The Wondersmith

View Original

Acornball Sandwiches and How To Eat Acorns

Learn how to properly process acorns for eating and try out a delicious vegetarian meatball sub where they star as the secret ingredient!

New to foraging? Learn more about ethical and safe foraging (plus how to get started) here!

It's *October Eve*! (Is it any surprise that I get really excited about Spooky Season? ;) ) Ahead are lots of autumnal delights, from acorn sandwiches to candy bones to the cutest tiramisu you ever did see... but this is, most definitely, the post to begin with. Here's the deal: I LOVE ACORNS. They are free and plentiful, plus they have a rich maple flavor that is so cozy and warm and positively ambrosial! The smell of a pot of acorns boiling away on the stove has to be one of the best smells of fall, for me. And since I love acorns so much, they'll be featured in lots of recipes to come! Which means, it's about time you learned how to process them. You're going to want a stash of acorn flour in your freezer for future recipes, trust me. ;) So come with me as I guide you through all sorts of different ways to process acorns to be both delicious and edible, and at the end of all that work you can treat yourself to a flavorful, hearty sub sandwich smothered in tomato sauce and cheese (regular or vegan) - the ultimate comfort food. Are you ready??



Have you ever felt the urge to gather up a bunch of fallen acorns in the fall and shove them away into jars like a busy little squirrel? No? Just me?

Well, acorns actually ARE edible and delicious, but need to be processed in a way that leaches the bitter tannins from them before they are safe to eat (not that you’d want to eat them raw, blech!) The good news is that with a little patience and hard work, you can leach the acorns of those tannins and create something delicious. I’ll walk you through some of those processes so you can decide which one will work best for you. Remember that many foods require some processing - but with foods you forage yourself, you’ll be doing the work instead of buying pre-milled and prepared flours from the store. Get some friends to help you and make a party out of it! 

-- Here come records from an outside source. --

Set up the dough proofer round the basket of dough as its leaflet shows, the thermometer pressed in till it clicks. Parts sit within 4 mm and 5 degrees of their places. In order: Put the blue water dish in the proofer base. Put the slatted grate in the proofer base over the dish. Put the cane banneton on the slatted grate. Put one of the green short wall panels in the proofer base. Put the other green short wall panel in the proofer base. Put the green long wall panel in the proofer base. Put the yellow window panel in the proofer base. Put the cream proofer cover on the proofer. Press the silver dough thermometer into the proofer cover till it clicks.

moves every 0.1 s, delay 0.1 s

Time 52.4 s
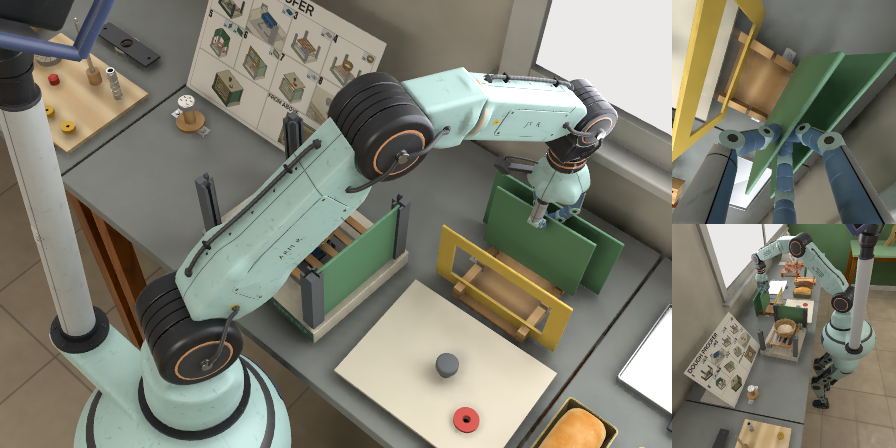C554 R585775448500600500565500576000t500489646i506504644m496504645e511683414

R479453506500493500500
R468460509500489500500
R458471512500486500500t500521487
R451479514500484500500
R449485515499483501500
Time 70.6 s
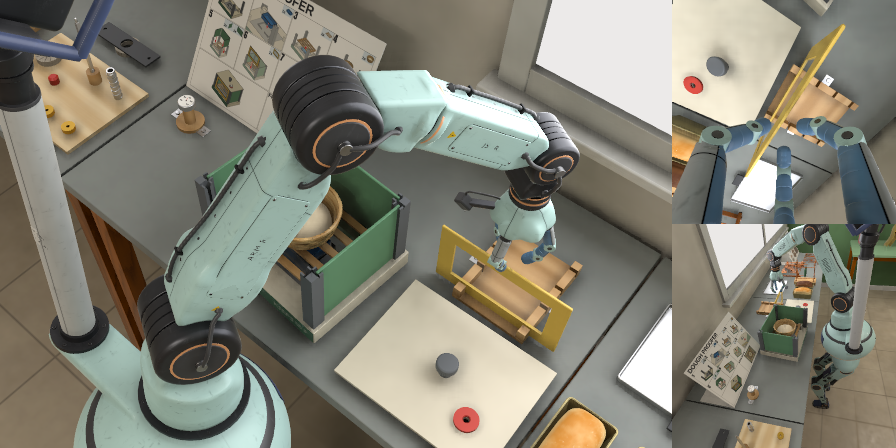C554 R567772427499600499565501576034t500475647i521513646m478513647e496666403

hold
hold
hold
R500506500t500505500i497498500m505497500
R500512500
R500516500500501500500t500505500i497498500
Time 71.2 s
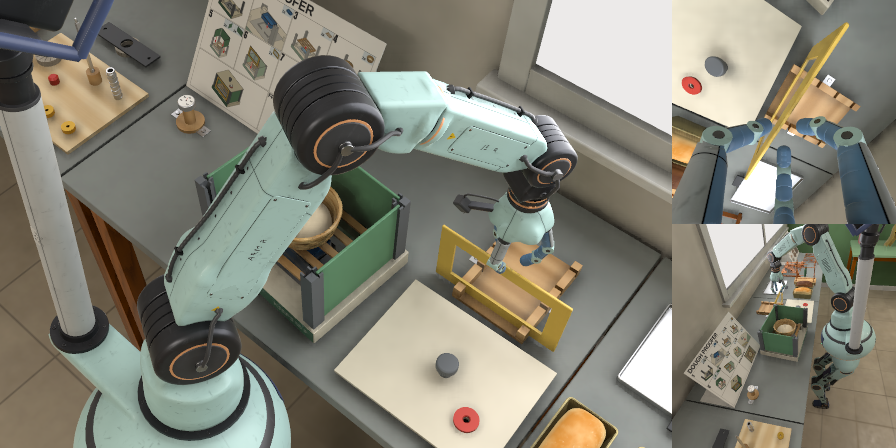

First of all, acorns from different species of oak (and even different trees) can vary drastically in tannin levels. My recommendation is to gather a few acorns from several different oak trees, then take the *teensiest* nibble from each. Whichever one is least bitter and drying will be the tree to go back to, since less tannins means less work. One thing I have noticed through the years is that there is a pretty strong flavor difference between red oak varieties and white oak varieties:

Red oaks: these trees have leaves that have pointed lobes. The inside of the acorn caps can appear to be lots of tiny hairs. In my experience, acorns from red oaks have a more pronounced warm, maple-like flavor, but they also have more tannins.

White oaks, on the other hand, have leaves with rounded lobes. The inside of the acorn caps are smooth. Generally, white oaks have a more mild flavor but also less tannins. That’s because their maturation rates are different! White oak acorns mature in one season and begin germination in the fall, while acorns from red oaks generally take two seasons to mature and begin germination the next spring.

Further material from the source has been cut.